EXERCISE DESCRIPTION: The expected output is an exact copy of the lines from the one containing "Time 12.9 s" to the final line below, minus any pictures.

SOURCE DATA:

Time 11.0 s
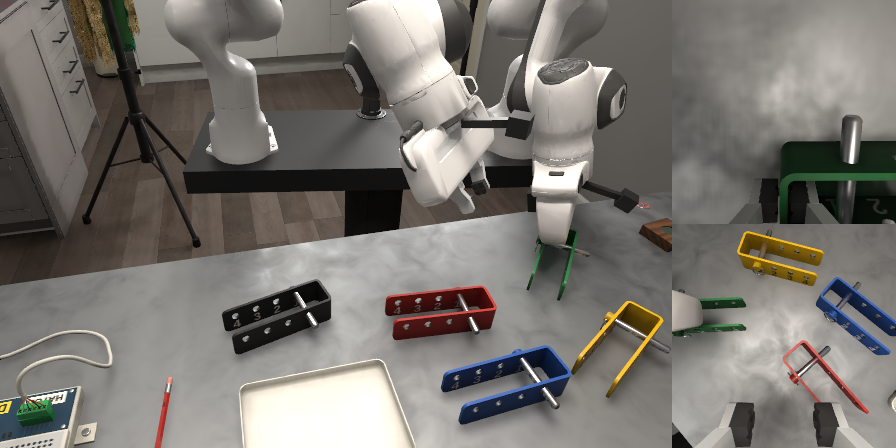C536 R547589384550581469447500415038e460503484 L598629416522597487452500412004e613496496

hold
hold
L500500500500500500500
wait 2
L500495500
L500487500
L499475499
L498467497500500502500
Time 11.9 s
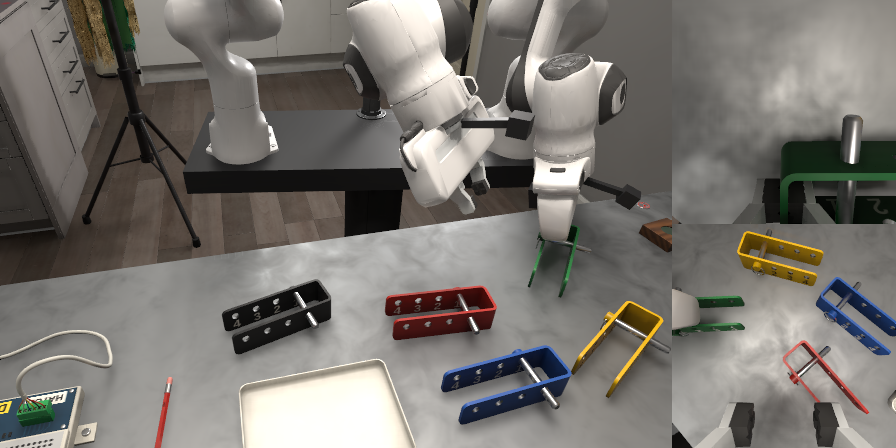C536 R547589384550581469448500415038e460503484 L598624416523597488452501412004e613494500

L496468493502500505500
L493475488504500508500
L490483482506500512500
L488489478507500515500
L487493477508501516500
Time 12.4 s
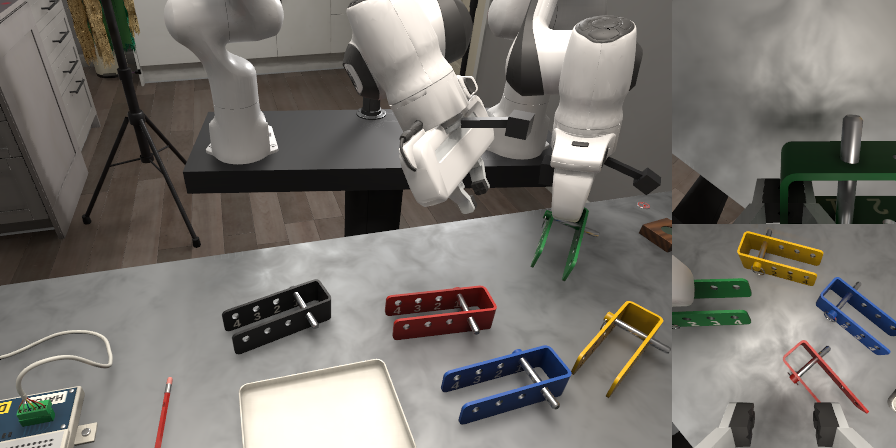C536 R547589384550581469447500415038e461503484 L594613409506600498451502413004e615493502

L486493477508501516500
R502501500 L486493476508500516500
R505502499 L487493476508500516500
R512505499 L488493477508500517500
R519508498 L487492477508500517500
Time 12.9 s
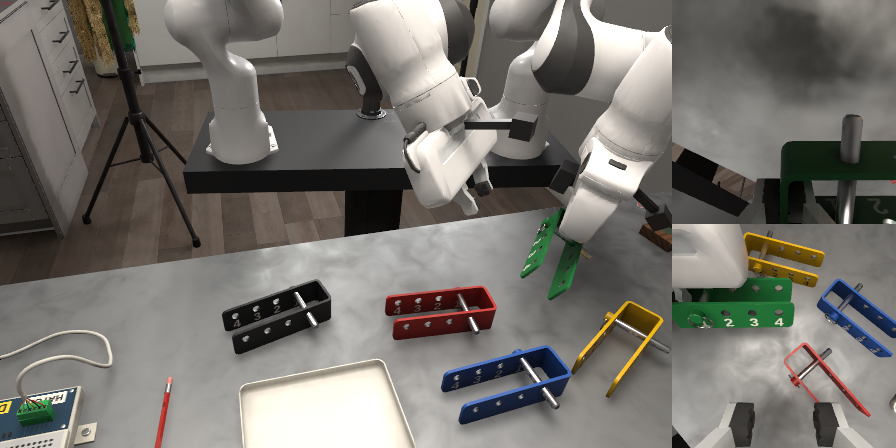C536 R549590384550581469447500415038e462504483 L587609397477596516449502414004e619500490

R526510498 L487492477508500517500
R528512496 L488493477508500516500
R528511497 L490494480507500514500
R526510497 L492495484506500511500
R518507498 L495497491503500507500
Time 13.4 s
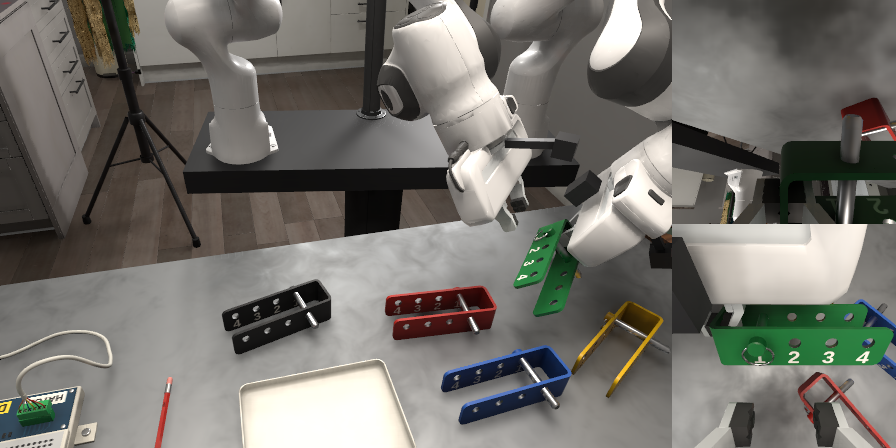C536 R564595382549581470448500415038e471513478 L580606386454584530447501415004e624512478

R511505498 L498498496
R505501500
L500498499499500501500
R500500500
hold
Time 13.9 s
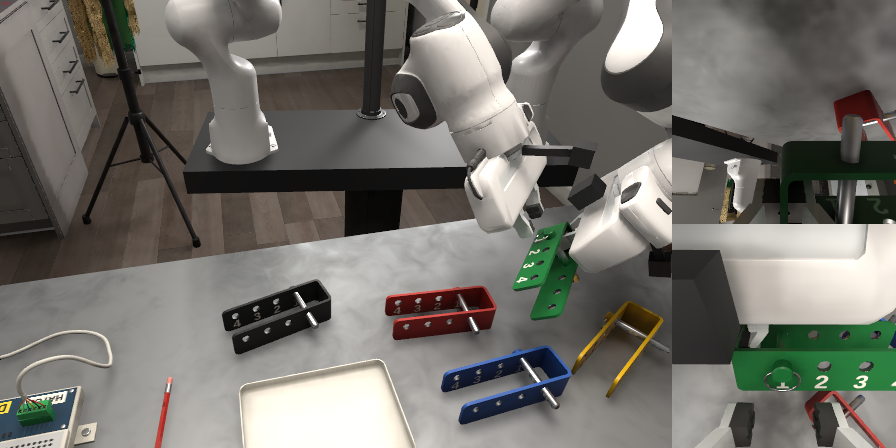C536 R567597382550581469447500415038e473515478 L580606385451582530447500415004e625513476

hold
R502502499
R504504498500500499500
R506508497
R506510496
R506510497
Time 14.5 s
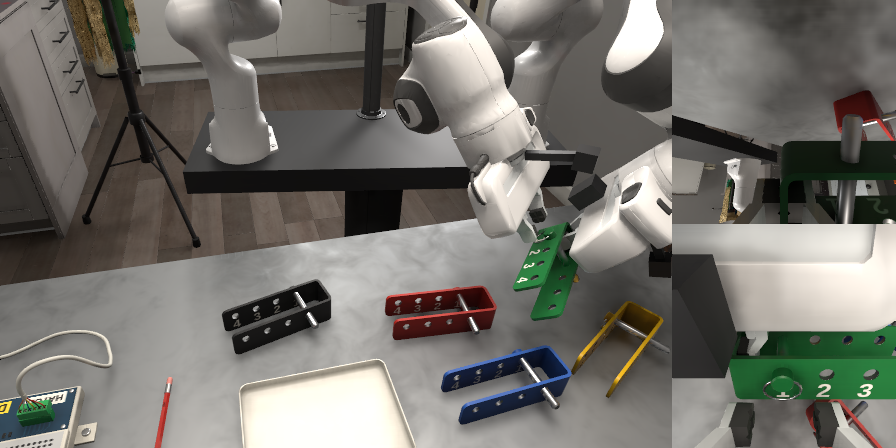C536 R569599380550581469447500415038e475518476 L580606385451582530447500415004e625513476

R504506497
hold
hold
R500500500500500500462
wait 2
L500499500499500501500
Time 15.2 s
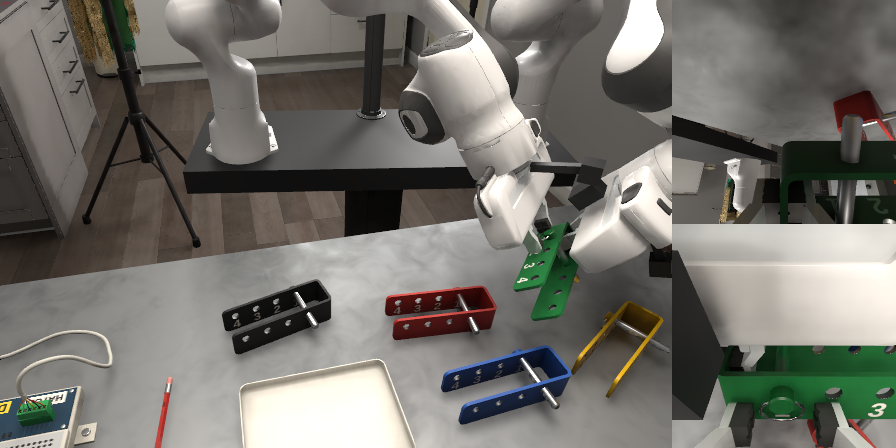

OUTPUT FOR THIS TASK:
Time 12.9 s
C536 R549590384550581469447500415038e462504483 L587609397477596516449502414004e619500490

R526510498 L487492477508500517500
R528512496 L488493477508500516500
R528511497 L490494480507500514500
R526510497 L492495484506500511500
R518507498 L495497491503500507500
Time 13.4 s
C536 R564595382549581470448500415038e471513478 L580606386454584530447501415004e624512478

R511505498 L498498496
R505501500
L500498499499500501500
R500500500
hold
Time 13.9 s
C536 R567597382550581469447500415038e473515478 L580606385451582530447500415004e625513476

hold
R502502499
R504504498500500499500
R506508497
R506510496
R506510497
Time 14.5 s
C536 R569599380550581469447500415038e475518476 L580606385451582530447500415004e625513476

R504506497
hold
hold
R500500500500500500462
wait 2
L500499500499500501500
Time 15.2 s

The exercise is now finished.